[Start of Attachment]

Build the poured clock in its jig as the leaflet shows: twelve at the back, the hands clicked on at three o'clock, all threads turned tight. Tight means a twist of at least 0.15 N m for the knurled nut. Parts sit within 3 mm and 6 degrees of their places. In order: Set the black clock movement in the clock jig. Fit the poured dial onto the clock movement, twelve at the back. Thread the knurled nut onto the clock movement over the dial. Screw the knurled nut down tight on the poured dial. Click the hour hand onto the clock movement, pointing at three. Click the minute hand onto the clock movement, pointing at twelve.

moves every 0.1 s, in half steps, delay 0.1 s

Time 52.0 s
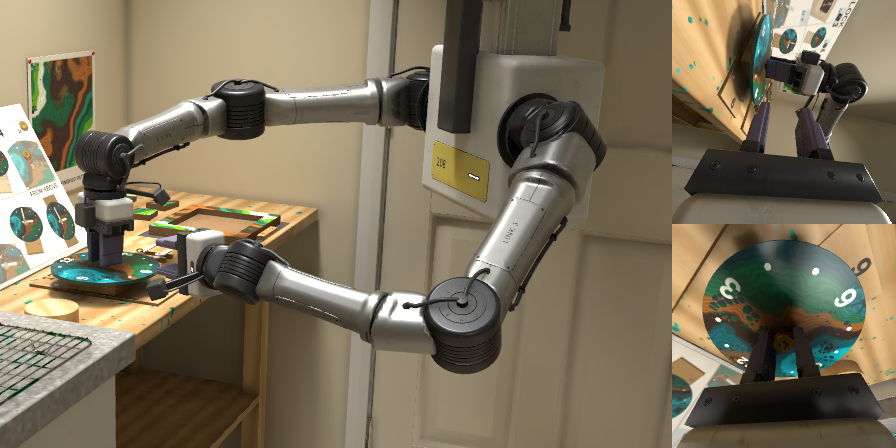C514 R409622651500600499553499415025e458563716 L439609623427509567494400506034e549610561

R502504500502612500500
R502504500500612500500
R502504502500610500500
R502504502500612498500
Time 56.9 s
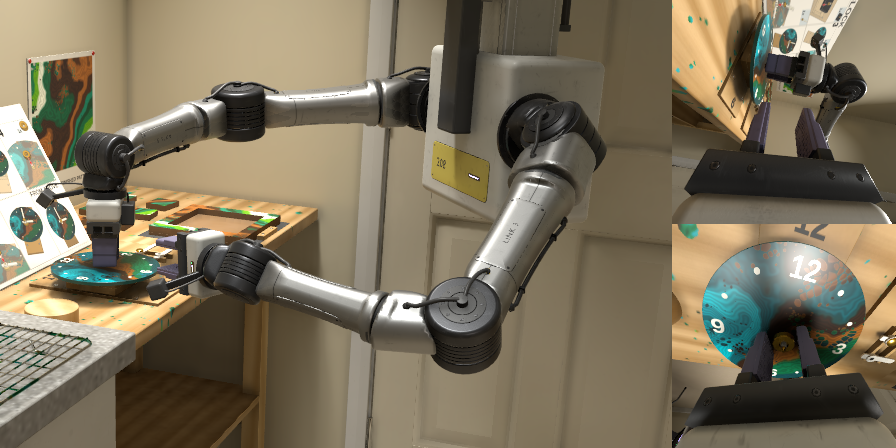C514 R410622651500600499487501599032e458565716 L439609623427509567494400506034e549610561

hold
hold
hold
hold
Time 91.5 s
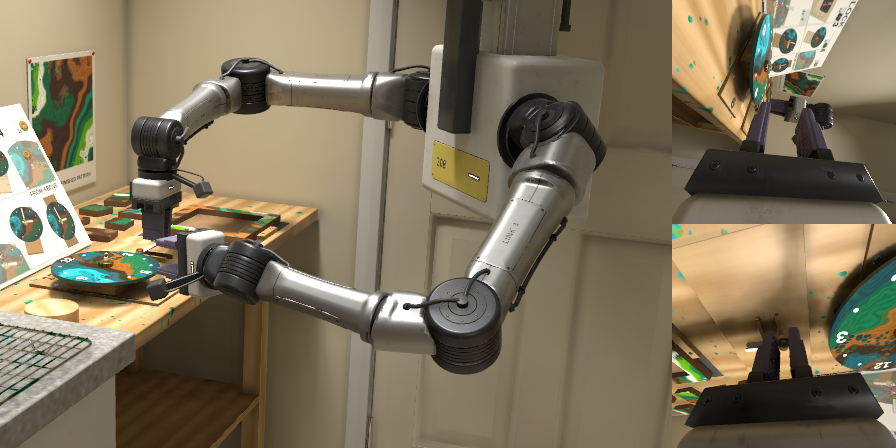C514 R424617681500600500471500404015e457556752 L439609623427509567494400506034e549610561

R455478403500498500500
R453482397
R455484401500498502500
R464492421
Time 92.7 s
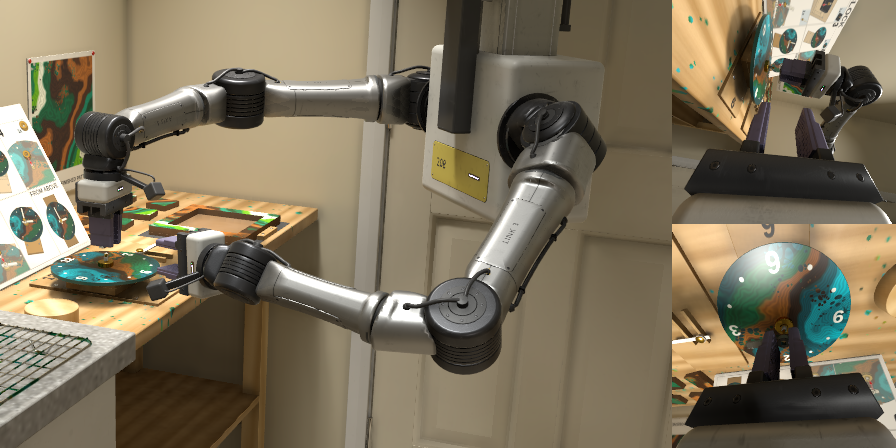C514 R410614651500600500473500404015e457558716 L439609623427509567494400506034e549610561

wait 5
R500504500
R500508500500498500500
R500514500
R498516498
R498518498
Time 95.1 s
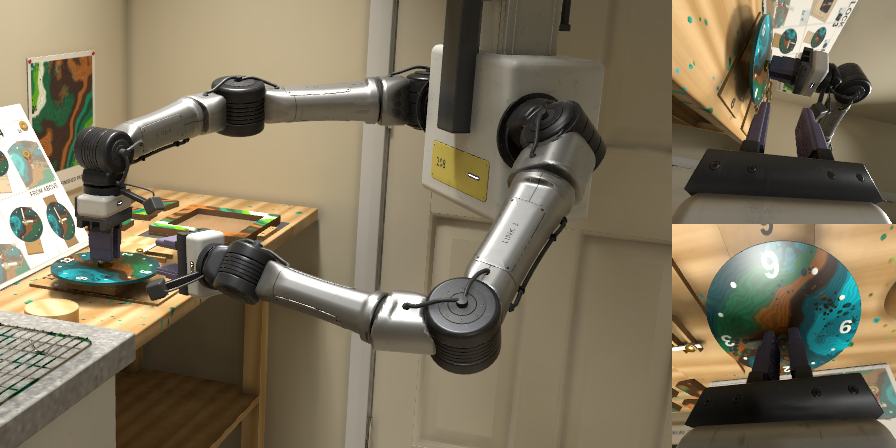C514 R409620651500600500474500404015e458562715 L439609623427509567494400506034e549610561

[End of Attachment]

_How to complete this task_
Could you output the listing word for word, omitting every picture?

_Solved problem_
Build the poured clock in its jig as the leaflet shows: twelve at the back, the hands clicked on at three o'clock, all threads turned tight. Tight means a twist of at least 0.15 N m for the knurled nut. Parts sit within 3 mm and 6 degrees of their places. In order: Set the black clock movement in the clock jig. Fit the poured dial onto the clock movement, twelve at the back. Thread the knurled nut onto the clock movement over the dial. Screw the knurled nut down tight on the poured dial. Click the hour hand onto the clock movement, pointing at three. Click the minute hand onto the clock movement, pointing at twelve.

moves every 0.1 s, in half steps, delay 0.1 s

Time 52.0 s
C514 R409622651500600499553499415025e458563716 L439609623427509567494400506034e549610561

R502504500502612500500
R502504500500612500500
R502504502500610500500
R502504502500612498500
Time 56.9 s
C514 R410622651500600499487501599032e458565716 L439609623427509567494400506034e549610561

hold
hold
hold
hold
Time 91.5 s
C514 R424617681500600500471500404015e457556752 L439609623427509567494400506034e549610561

R455478403500498500500
R453482397
R455484401500498502500
R464492421
Time 92.7 s
C514 R410614651500600500473500404015e457558716 L439609623427509567494400506034e549610561

wait 5
R500504500
R500508500500498500500
R500514500
R498516498
R498518498
Time 95.1 s
C514 R409620651500600500474500404015e458562715 L439609623427509567494400506034e549610561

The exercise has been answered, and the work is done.